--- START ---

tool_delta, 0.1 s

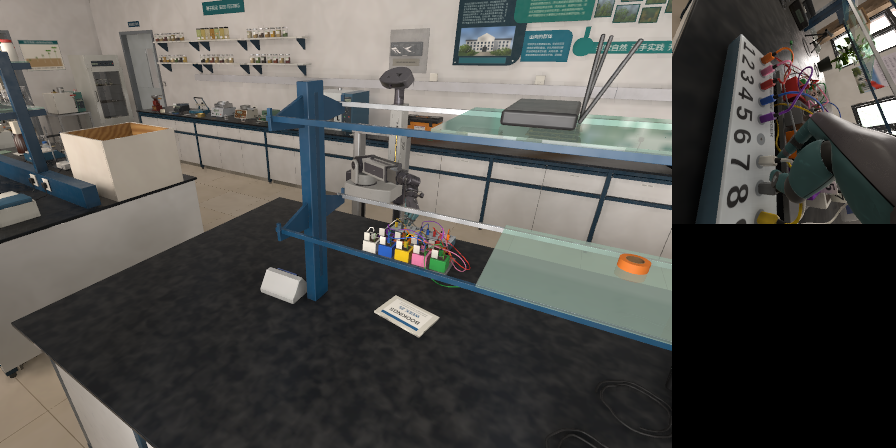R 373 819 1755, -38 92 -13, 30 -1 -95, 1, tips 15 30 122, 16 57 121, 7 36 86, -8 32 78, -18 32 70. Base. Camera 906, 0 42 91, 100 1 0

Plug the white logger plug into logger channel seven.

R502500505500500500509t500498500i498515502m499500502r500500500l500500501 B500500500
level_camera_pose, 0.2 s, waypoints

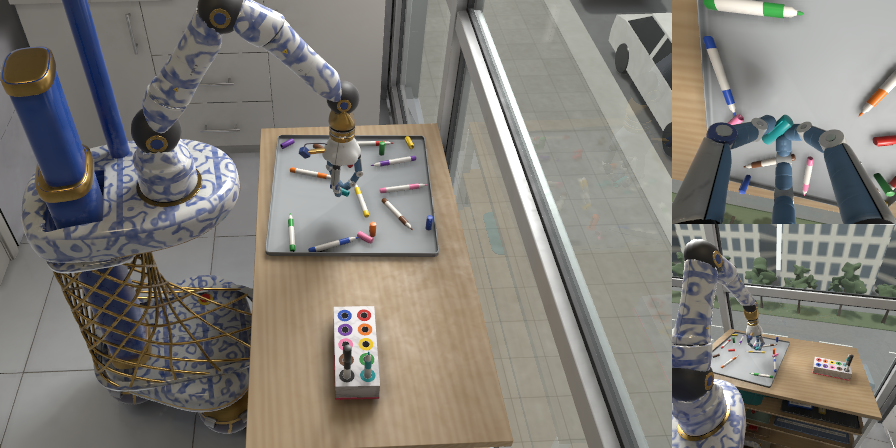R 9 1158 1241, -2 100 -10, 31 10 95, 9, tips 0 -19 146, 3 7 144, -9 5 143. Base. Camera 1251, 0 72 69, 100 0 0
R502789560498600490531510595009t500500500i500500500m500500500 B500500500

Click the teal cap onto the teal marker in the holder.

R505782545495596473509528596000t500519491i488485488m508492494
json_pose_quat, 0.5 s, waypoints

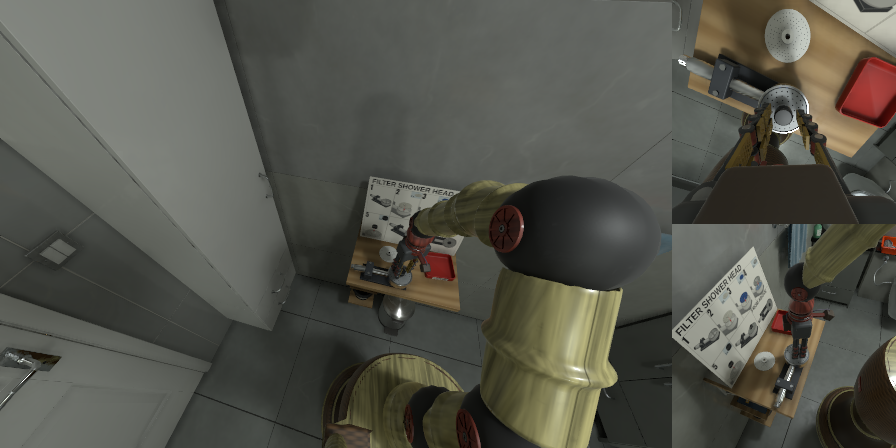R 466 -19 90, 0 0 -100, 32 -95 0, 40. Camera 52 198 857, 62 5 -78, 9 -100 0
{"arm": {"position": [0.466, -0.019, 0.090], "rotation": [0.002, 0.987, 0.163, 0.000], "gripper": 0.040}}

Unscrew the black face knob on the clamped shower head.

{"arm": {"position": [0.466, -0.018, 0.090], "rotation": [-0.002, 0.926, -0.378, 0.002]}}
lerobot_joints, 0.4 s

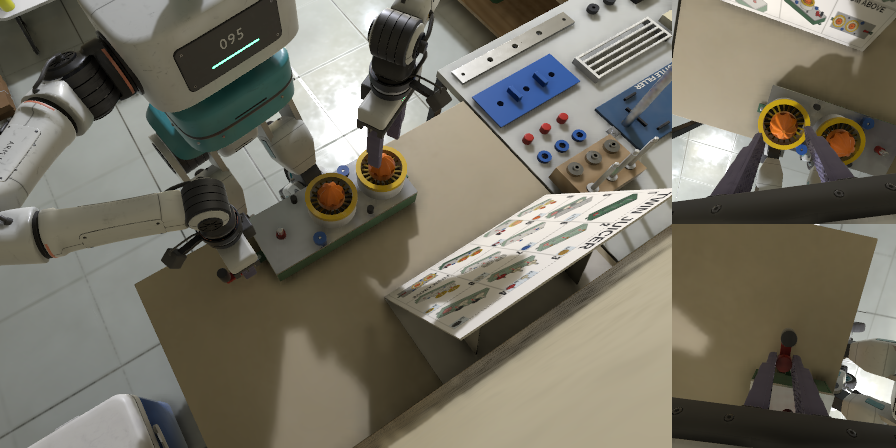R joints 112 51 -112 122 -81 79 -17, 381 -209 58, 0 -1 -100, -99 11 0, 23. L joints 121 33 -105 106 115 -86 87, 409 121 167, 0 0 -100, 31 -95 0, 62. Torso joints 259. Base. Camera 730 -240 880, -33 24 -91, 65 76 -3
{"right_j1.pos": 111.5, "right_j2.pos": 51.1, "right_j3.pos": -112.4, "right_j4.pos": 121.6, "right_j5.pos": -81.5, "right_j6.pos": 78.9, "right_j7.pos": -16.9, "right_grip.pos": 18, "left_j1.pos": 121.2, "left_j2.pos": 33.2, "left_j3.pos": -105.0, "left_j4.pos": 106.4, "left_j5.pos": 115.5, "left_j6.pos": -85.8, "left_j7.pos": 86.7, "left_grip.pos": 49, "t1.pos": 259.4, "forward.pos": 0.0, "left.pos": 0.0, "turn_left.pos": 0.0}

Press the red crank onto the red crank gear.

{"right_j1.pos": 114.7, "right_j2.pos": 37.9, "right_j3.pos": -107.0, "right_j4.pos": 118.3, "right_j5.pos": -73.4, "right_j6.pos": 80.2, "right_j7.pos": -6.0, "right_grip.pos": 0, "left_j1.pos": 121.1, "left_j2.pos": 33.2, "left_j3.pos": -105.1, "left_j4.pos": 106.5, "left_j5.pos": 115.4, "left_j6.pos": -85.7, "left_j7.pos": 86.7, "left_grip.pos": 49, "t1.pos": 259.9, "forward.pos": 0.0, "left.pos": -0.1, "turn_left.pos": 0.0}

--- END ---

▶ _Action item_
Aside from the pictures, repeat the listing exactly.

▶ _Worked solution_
tool_delta, 0.1 s

R 373 819 1755, -38 92 -13, 30 -1 -95, 1, tips 15 30 122, 16 57 121, 7 36 86, -8 32 78, -18 32 70. Base. Camera 906, 0 42 91, 100 1 0

Plug the white logger plug into logger channel seven.

R502500505500500500509t500498500i498515502m499500502r500500500l500500501 B500500500
level_camera_pose, 0.2 s, waypoints

R 9 1158 1241, -2 100 -10, 31 10 95, 9, tips 0 -19 146, 3 7 144, -9 5 143. Base. Camera 1251, 0 72 69, 100 0 0
R502789560498600490531510595009t500500500i500500500m500500500 B500500500

Click the teal cap onto the teal marker in the holder.

R505782545495596473509528596000t500519491i488485488m508492494
json_pose_quat, 0.5 s, waypoints

R 466 -19 90, 0 0 -100, 32 -95 0, 40. Camera 52 198 857, 62 5 -78, 9 -100 0
{"arm": {"position": [0.466, -0.019, 0.090], "rotation": [0.002, 0.987, 0.163, 0.000], "gripper": 0.040}}

Unscrew the black face knob on the clamped shower head.

{"arm": {"position": [0.466, -0.018, 0.090], "rotation": [-0.002, 0.926, -0.378, 0.002]}}
lerobot_joints, 0.4 s

R joints 112 51 -112 122 -81 79 -17, 381 -209 58, 0 -1 -100, -99 11 0, 23. L joints 121 33 -105 106 115 -86 87, 409 121 167, 0 0 -100, 31 -95 0, 62. Torso joints 259. Base. Camera 730 -240 880, -33 24 -91, 65 76 -3
{"right_j1.pos": 111.5, "right_j2.pos": 51.1, "right_j3.pos": -112.4, "right_j4.pos": 121.6, "right_j5.pos": -81.5, "right_j6.pos": 78.9, "right_j7.pos": -16.9, "right_grip.pos": 18, "left_j1.pos": 121.2, "left_j2.pos": 33.2, "left_j3.pos": -105.0, "left_j4.pos": 106.4, "left_j5.pos": 115.5, "left_j6.pos": -85.8, "left_j7.pos": 86.7, "left_grip.pos": 49, "t1.pos": 259.4, "forward.pos": 0.0, "left.pos": 0.0, "turn_left.pos": 0.0}

Press the red crank onto the red crank gear.

{"right_j1.pos": 114.7, "right_j2.pos": 37.9, "right_j3.pos": -107.0, "right_j4.pos": 118.3, "right_j5.pos": -73.4, "right_j6.pos": 80.2, "right_j7.pos": -6.0, "right_grip.pos": 0, "left_j1.pos": 121.1, "left_j2.pos": 33.2, "left_j3.pos": -105.1, "left_j4.pos": 106.5, "left_j5.pos": 115.4, "left_j6.pos": -85.7, "left_j7.pos": 86.7, "left_grip.pos": 49, "t1.pos": 259.9, "forward.pos": 0.0, "left.pos": -0.1, "turn_left.pos": 0.0}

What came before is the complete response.